Cuando se entera de que la casa era propiedad del Giba Peyón, El Sueco Lordkipanidse se estremeció. Ya no cabía ninguna duda. No había que esperar a Basterra. Era la casa. Larga una risotada estruendosa, pero se pone serio rápidamente para trazar un perfil del torturador. “Los demás oficiales decían que, al estilo romano, era el que apuntaba con el dedo pulgar hacia abajo en todas las ocasiones. A nosotros, los prisioneros, en sus constantes ataques de ira, el tipo siempre nos hizo saber: ‘a ustedes hay que matarlos a todos’. Era su caballito de batalla. Nunca lo tomamos en chiste o como una gracia, porque el rictus de su cara siempre demostró que esa era su verdadera finalidad”.

La fiscal del tramo más importante judicialmente hasta ahora, Mercedes Soiza Reilly, resalta la labor de quienes sobrevivieron y continúan buscando pedacitos de verdad. “Estos hallazgos movilizan a los y las sobrevivientes pero también a quienes trabajamos en la construcción histórica de lo sucedido en estos espacios como consecuencia del Terrorismo de Estado. La memoria y el relato del testigo sigue siendo el elemento más valioso en estos procesos”.
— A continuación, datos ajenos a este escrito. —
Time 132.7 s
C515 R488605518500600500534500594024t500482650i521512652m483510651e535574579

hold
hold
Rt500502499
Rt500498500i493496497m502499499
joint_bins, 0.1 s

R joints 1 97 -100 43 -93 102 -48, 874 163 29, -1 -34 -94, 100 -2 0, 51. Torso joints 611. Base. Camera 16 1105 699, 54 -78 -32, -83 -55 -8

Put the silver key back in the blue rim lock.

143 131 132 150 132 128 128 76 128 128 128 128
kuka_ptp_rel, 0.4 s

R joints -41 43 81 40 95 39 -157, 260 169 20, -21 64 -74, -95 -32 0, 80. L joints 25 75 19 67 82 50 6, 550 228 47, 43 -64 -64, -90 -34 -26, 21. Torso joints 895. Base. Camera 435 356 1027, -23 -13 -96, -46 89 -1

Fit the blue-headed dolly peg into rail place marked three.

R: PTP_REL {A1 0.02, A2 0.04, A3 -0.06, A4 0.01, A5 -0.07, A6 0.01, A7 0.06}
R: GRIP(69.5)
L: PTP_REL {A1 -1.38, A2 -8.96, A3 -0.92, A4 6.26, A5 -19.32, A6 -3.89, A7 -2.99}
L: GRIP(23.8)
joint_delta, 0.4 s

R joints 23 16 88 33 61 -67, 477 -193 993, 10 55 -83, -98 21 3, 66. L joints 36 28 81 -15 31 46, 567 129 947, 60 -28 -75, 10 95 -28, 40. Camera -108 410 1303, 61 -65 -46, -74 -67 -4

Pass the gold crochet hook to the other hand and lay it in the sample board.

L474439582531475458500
Fernando Enrique Peyón murió el 3 de julio de 2003, apenas 39 días después de la asunción de Néstor Kirchner. No alcanzó a ver las leyes de impunidad derogadas. No fue parte del juicio ESMA II, que condenó a sus compañeros del grupo de tareas. En alguna parte del submundo cruel en el que vivió, quizás esté enterándose de que se ha cerrado otro círculo. Tal vez encienda un cigarrillo, y diga: “¿Vieron?, había que matarlos a todos”. Pero ya nadie puede oirlo.

Ya todo el mundo que quiere saber, sabe que los y las sobrevivientes ganaron otra partida: reconocieron la sucursal de la ESMA que faltaba individualizar. Y se sabe también, Peyón, que la casa del terror era de tu padre.